Copy the following into a filed named docker-compose-home-assistant.yaml. This will download the Home Assistant, Zigbee2MQTT and Eclipse Mosquitto Docker images. Zigbee2MQTT will be used to pair and manage your Zigbee capable devices. Eclipse Mosquitto will be your MQTT broker allowing the devices to communicate with Home Assistant.

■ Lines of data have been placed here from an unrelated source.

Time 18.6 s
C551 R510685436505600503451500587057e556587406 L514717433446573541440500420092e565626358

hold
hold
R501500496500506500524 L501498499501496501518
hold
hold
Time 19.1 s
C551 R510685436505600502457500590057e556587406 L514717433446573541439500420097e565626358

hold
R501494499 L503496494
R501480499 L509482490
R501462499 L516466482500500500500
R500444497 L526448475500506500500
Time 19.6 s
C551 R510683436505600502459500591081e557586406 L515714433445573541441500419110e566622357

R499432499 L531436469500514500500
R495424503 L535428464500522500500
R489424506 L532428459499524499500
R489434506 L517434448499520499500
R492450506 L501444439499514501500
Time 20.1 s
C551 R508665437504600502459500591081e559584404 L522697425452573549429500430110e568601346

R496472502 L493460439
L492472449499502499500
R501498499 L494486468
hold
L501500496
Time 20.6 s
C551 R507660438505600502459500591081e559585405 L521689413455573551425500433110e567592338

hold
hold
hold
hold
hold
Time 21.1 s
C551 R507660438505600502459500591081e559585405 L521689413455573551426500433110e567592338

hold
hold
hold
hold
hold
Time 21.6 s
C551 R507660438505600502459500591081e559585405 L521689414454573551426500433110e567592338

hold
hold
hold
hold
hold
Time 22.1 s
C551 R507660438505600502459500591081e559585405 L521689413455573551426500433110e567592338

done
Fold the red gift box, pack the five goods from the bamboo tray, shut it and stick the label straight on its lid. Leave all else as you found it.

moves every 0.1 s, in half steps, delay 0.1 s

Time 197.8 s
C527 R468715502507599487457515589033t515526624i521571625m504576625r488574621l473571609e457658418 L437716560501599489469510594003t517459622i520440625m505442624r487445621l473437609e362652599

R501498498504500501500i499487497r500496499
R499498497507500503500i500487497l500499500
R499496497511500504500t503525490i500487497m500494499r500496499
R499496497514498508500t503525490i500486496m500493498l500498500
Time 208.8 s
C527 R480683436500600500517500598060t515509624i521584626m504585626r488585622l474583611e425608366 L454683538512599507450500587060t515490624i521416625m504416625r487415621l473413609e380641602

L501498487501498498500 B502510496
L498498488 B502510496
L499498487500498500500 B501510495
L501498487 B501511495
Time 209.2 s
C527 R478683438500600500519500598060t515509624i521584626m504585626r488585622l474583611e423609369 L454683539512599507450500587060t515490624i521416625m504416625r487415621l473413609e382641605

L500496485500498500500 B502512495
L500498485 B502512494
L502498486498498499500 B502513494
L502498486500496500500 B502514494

docker-compose-home-assistant.yaml
configs:
  mosquitto.conf:
    content: |
      # Changes in this file will be lost at the next restart
      # Use /mosquitto/config_includes directory for additional configuration
      listener 1883

      log_dest stdout
      allow_anonymous true

      persistence true
      persistence_location /mosquitto/data
      autosave_interval 1800

networks:
  wyoming_openai_network:
    external: True
  ollama_network:
    external: True
  mqtt_network:
    driver: bridge

services:
  homeassistant:
    container_name: homeassistant
    image: "ghcr.io/home-assistant/home-assistant:stable"
    restart: unless-stopped
    depends_on:
      - zigbee2mqtt
    networks:
      - mqtt_network
      - ollama_network
      - wyoming_openai_network
    ports:
      - '8123:8123'
    privileged: true
    volumes:
      - ./hass-config:/config
      - /etc/localtime:/etc/localtime:ro
      - /run/dbus:/run/dbus:ro

  zigbee2mqtt:
    container_name: zigbee2mqtt
    image: ghcr.io/koenkk/zigbee2mqtt
    restart: unless-stopped
    depends_on:
      - eclipse-mosquitto
    networks:
      - mqtt_network
    devices:
      - /dev/serial/by-id/usb-Itead_Sonoff_Zigbee_3.0_USB_Dongle_Plus_V2_a48b50fa3b53ef11b0212ce0174bec31-if00-port0:/dev/serial/by-id/usb-Itead_Sonoff_Zigbee_3.0_USB_Dongle_Plus_V2_a48b50fa3b53ef11b0212ce0174bec31-if00-port0
    environment:
      ZIGBEE2MQTT_CONFIG_FRONTEND_ENABLED: 'true'
      ZIGBEE2MQTT_CONFIG_HOMEASSISTANT_ENABLED: 'true'
      ZIGBEE2MQTT_CONFIG_FRONTEND_HOST: 0.0.0.0
      ZIGBEE2MQTT_CONFIG_MQTT_BASE_TOPIC: zigbee2mqtt
      ZIGBEE2MQTT_CONFIG_MQTT_SERVER: mqtt://eclipse-mosquitto:1883
      ZIGBEE2MQTT_CONFIG_SERIAL_ADAPTER: ember
      ZIGBEE2MQTT_CONFIG_SERIAL_PORT: /dev/serial/by-id/usb-Itead_Sonoff_Zigbee_3.0_USB_Dongle_Plus_V2_a48b50fa3b53ef11b0212ce0174bec31-if00-port0
      ZIGBEE2MQTT_DATA: /app/data
    ports:
      - '8088:8080'
    volumes:
      - ./data:/app/data
      - /run/udev:/run/udev:ro

  eclipse-mosquitto:
    container_name: eclipse-mosquitto
    image: eclipse-mosquitto
    restart: unless-stopped
    networks:
      - mqtt_network
    configs:
      - source: mosquitto.conf
        target: /mosquitto/config/mosquitto.conf
    volumes:
      - ./data:/mosquitto/data
      - ./log:/mosquitto/log

Before you run docker-compose -f docker-compose-home-assistant.yaml up you will need to find your Zigbee dongle. To do so run ls -l /dev/serial/by-id/ and find your Zigbee dongle. Mine is usb-Itead_Sonoff_Zigbee_3.0_USB_Dongle_Plus_V2_a48b50fa3b53ef11b0212ce0174bec31-if00-port0.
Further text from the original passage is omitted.